Para além do imbróglio entre Raimundo Fagner, que não creditou o nome da autora do poema "Marcha" (cuja quinta estrofe diz: "Quando penso no teu rosto, / fecho os olhos de saudade; tenho visto muita coisa, / menos a felicidade. / Soltam-se os meus dedos tristes, / dos sonhos claros que invento. / Nem aquilo que imagino / Já me dá contentamento") na canção "Canteiros" (Manera Fru Fru, Manera, 1973) e os herdeiros de Cecília Meireles (1901-1964), a escritora teve versos musicados por Alain Oulman, Oscar Lorenzo Fernandez, Xangai, Sueli Costa, entre outros; e cantados por Inezita Barroso, Maria Bethânia, Nara Leão, Sueli Costa. Esta musicou e cantou poemas cecilianos duas vezes: "Retrato" (Sueli Costa, 1975) e "Dorme meu menino dorme" (Vida de artista, 1978; também gravada por Quarteto em Cy - Resistindo, 1977), cuja letra é resultado do arranjo de partes do "Romance V ou da destruição de ouro podre", do livro Romanceiro da inconfidência (1953).
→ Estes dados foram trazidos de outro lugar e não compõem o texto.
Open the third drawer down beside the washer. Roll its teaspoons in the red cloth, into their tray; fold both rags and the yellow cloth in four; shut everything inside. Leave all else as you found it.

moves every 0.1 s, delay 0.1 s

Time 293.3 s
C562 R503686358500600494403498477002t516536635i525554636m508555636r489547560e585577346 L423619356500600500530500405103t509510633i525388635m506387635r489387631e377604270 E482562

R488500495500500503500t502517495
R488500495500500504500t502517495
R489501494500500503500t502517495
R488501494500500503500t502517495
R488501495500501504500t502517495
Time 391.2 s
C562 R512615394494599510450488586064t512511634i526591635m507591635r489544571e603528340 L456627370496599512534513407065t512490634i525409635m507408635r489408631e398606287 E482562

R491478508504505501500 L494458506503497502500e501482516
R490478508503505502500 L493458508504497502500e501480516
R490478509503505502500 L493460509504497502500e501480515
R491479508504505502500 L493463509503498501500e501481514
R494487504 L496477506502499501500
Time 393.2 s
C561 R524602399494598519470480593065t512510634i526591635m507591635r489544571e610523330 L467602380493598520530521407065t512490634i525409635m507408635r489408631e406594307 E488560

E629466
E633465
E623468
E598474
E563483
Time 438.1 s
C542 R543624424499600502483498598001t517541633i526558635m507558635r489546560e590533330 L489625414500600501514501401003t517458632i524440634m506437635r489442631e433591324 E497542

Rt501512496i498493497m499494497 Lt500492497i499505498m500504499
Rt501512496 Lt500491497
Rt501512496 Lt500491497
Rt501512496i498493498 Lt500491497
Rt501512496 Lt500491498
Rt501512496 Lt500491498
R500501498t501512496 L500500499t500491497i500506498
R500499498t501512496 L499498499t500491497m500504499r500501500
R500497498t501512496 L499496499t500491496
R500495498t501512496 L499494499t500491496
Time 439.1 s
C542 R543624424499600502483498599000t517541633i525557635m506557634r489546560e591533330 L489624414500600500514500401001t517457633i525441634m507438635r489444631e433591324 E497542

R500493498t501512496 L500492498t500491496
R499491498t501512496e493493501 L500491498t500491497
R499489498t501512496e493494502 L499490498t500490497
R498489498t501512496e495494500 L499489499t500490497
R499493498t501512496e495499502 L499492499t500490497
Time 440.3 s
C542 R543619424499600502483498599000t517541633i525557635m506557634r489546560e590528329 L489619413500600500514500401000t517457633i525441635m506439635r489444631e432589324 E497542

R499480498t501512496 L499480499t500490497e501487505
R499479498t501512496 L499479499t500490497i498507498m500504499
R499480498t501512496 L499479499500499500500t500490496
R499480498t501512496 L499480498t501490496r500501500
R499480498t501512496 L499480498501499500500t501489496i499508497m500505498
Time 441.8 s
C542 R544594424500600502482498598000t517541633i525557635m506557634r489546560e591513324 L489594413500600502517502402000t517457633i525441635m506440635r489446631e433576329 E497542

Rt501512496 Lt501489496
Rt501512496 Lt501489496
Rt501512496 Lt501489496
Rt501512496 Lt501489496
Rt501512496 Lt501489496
Destaco "Retrato" porque, além de ser um poema bastante conhecido e reproduzido em livros didáticos, a própria poeta registrou seus versos na voz no volume IX da série Poesias (1956), disco dividido com Guilherme de Almeida (1890-1969).
Se a declamação gravada da poeta segue o ritmo imposto pela métrica e pela cesura do texto impresso no livro Viagem (1939) - "Eu não tinha este rosto de hoje" - e lê as palavras tais como dispostas no poema - "assim calmo, assim triste, assim magro"; a canção de Sueli Costa quebra o ritmo do texto-partitura - "Eu não tinha / esse rosto de hoje" - e desloca palavras "assim calmo, assim magro, assim triste", a fim de marcar a coautoria da canção. Mas também para adensar o estranhamento-de-si na imagem refletida no discurso do sujeito cancional.
Nas três estrofes que compõem o poema, temos o embate entre aparência (rosto) e profundidade (coração) da imagem que o retrato fixa. Ao quebrar a simetria do rosto retratado no primeiro verso - o par "magro/amargo" (rosto e coração), do poema, vira triste/amargo (coração e coração), na primeira estrofe da canção -, Sueli aborda tópicas importantes da poética de Cecília, tais como desencanto e mostalgia. Muito embora a cancionista mantenha os pares das outras duas estrofes - "mortas/mostra" e "fácil/face".
A estrutura do poema diz bastante do conteúdo tratado. Três estrofes e repetições rítmicas também em três, causadas por anáforas que reiteram a negação da imagem que o eu-lírico vê no retrato - "Eu não tinha"; "Eu não tinha"; "Eu não dei". Bem como as tríades dos segundos versos de cada estrofe - "assim calmo, assim triste, assim magro"; "tão paradas e frias e mortas"; "tão simples, tão certa, tão fácil".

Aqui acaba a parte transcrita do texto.